| URTH |
From: maa32 <maa32@dana.ucc.nau.edu>
Subject: for joe- horn in babbie
Date: Tue, 08 Jan 2002 22:03:47 -0700
For Joe, who said:
> If Horn is in Babbie, why have him in glasses? Silk is
more likely to be in glasses, no? I do think there is something to
this, but
re-reading
the relevant chapters didn't help me work it out
>
In a previous post, I talked at great length about the various clues of Horn
in Babbie: Maytera Marble's prophecy, right in On Blue's Waters, when she
says, after horn will experience wealth and command (ie, being Rajan of Goan):
"I see you Horn, riding a beast with three horns." OK - Babbie has two horns,
and with Horn riding him, he has three.
Then at the end of On Blue's Waters, like three pages from the end, Horn says
goodbye to everybody and hears someone calling for Babbie on the shore and
knows that they are calling for him as Horn, then the narrator BECOMES Babbie
for a few seconds (the text says, I couldn't see him, but I put my head on his
knee, or something like that) as the largest fragment of Horn's spirit flees
into Babbie, accounting for the great shift in narrative concern from On
Blue's Waters, which happens almost entirely in the past, to In Green's
Jungles, where the story of Horn is told in bits and peices and in large part
in the third person at Inclito's house as a story that happened to someone
else (because, in large part, it did), now that most of Horn is in Babbie.
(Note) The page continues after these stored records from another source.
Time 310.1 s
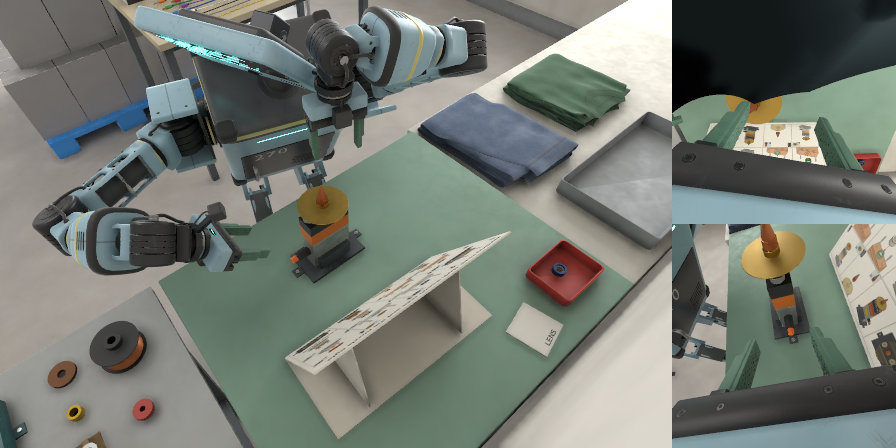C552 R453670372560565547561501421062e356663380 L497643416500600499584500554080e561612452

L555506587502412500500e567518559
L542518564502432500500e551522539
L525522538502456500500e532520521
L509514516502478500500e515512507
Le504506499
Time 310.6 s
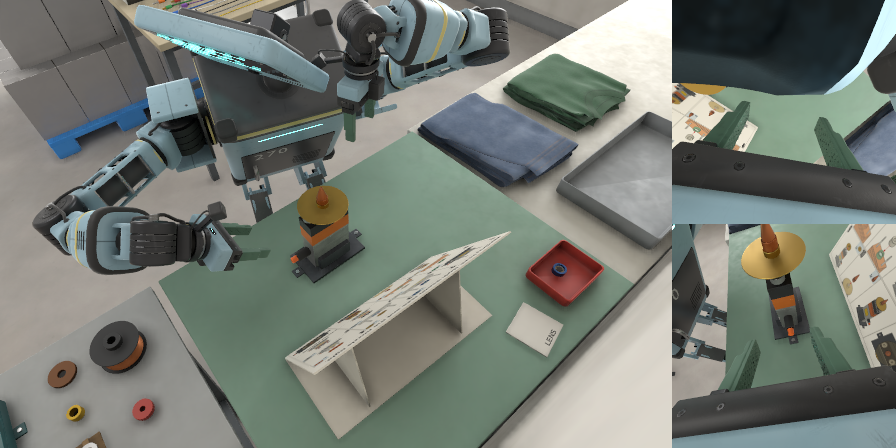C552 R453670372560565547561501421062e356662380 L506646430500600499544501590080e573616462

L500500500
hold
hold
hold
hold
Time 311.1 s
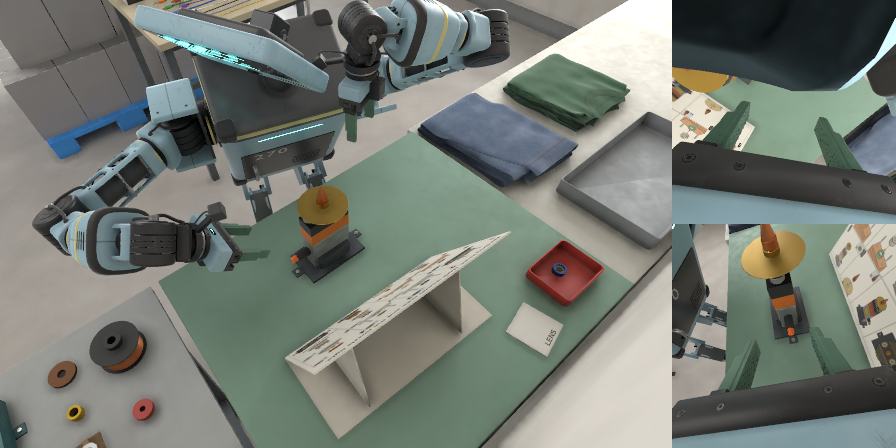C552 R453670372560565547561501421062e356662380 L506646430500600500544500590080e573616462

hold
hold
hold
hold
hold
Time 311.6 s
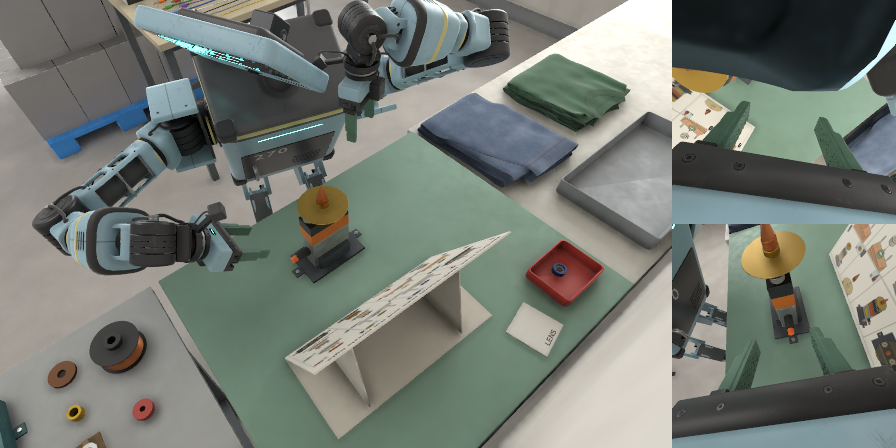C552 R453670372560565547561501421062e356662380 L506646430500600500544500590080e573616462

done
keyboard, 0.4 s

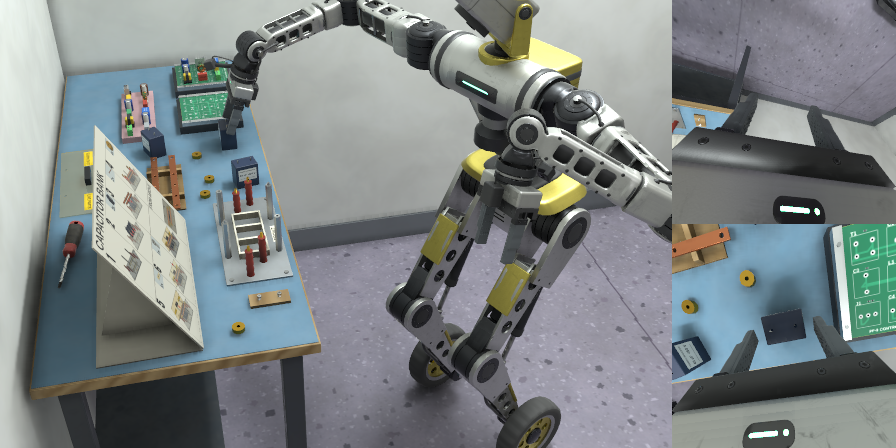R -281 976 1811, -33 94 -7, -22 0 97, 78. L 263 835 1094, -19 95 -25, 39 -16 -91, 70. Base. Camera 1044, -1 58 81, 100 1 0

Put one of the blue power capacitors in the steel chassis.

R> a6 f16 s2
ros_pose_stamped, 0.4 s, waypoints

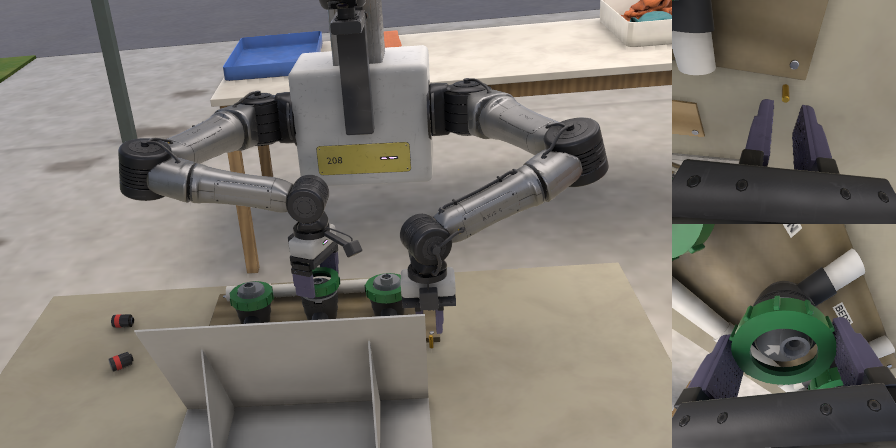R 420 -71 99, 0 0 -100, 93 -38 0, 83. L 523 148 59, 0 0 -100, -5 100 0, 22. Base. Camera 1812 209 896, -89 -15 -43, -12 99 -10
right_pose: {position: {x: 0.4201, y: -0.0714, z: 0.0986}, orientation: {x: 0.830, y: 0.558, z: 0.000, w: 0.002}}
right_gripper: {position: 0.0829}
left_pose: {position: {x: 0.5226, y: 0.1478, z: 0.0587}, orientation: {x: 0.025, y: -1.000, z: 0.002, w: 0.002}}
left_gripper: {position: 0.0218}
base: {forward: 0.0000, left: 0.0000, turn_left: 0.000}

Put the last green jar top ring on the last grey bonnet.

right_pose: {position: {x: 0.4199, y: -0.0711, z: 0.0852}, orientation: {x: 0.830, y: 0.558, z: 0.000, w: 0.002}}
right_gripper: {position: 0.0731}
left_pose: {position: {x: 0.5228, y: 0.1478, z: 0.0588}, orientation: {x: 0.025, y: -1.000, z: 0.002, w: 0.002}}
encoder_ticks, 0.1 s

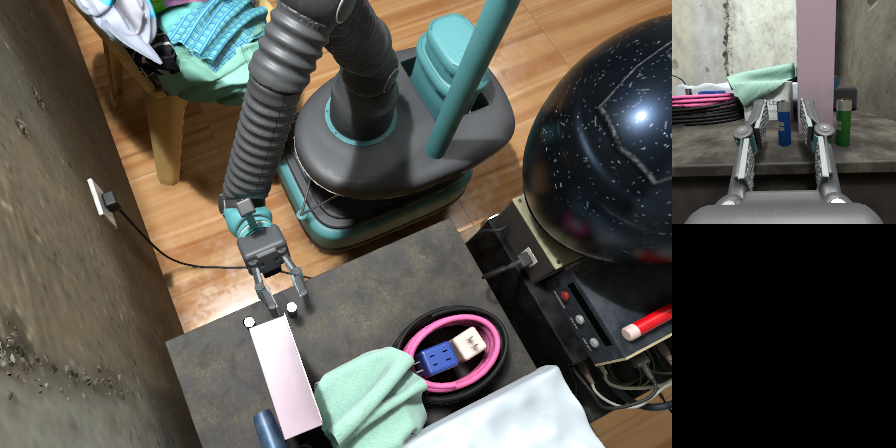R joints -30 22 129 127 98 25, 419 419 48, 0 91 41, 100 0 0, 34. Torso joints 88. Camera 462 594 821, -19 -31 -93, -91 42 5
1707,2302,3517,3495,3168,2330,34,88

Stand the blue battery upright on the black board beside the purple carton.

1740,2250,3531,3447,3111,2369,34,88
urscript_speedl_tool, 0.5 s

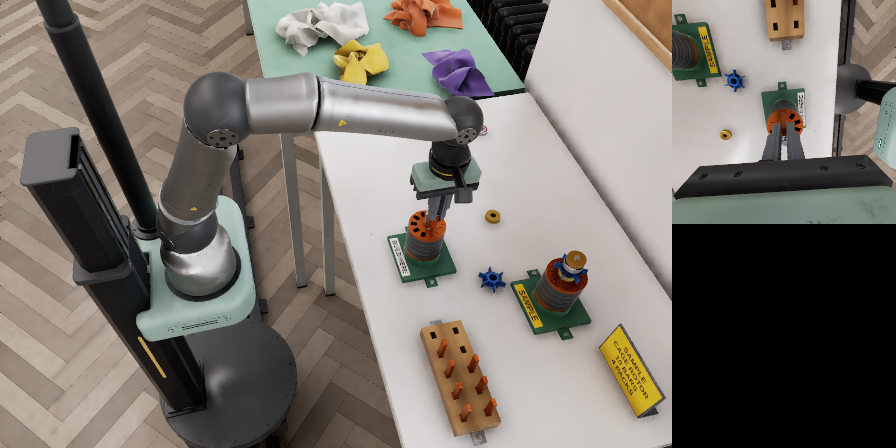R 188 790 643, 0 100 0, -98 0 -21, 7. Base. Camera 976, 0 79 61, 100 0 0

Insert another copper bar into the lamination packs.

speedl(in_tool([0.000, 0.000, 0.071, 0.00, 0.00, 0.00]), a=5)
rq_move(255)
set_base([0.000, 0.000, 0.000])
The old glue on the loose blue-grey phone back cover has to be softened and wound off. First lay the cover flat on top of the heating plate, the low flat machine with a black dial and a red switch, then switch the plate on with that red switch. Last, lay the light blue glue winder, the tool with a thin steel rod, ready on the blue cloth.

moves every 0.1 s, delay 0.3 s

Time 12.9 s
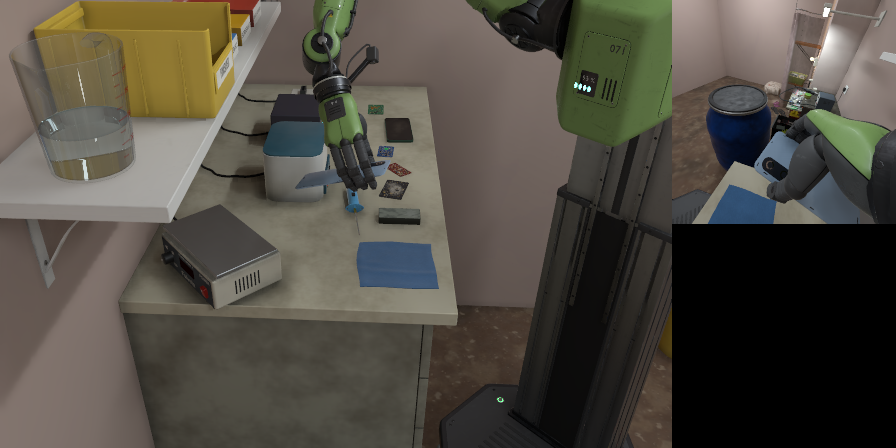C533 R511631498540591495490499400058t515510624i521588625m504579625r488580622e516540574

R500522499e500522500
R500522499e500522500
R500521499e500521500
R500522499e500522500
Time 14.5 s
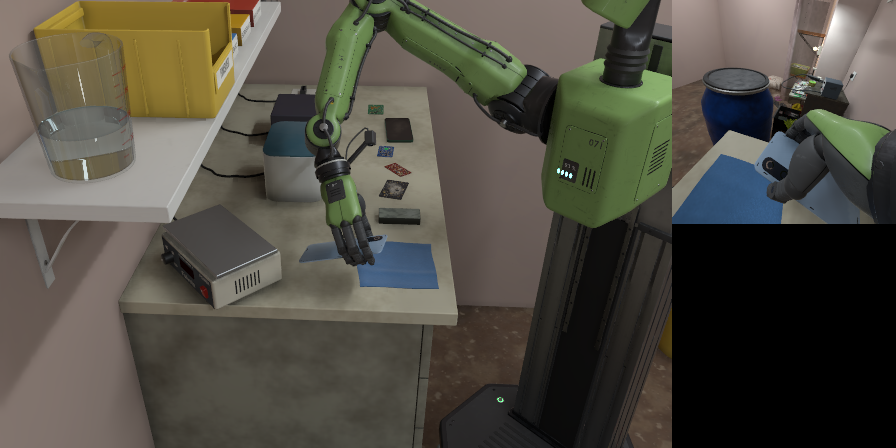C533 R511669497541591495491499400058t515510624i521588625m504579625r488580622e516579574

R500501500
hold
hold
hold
Read chapter 17 of return to the whorl again. See how he treats Hoof. He hugs
him, picks him up, comforts him, and tries to say huh huh huh at two points:
once pointing to his mouth at his horns, another time right after he realizes
his son is there. (Has everybody just not been reading my posts? Maybe I
should organize them better. sorry if they are hard to follow :( ?) Sorry
for repeating myself so many times for those of you who have followed me all
along. I think this outweighs the glasses a bit.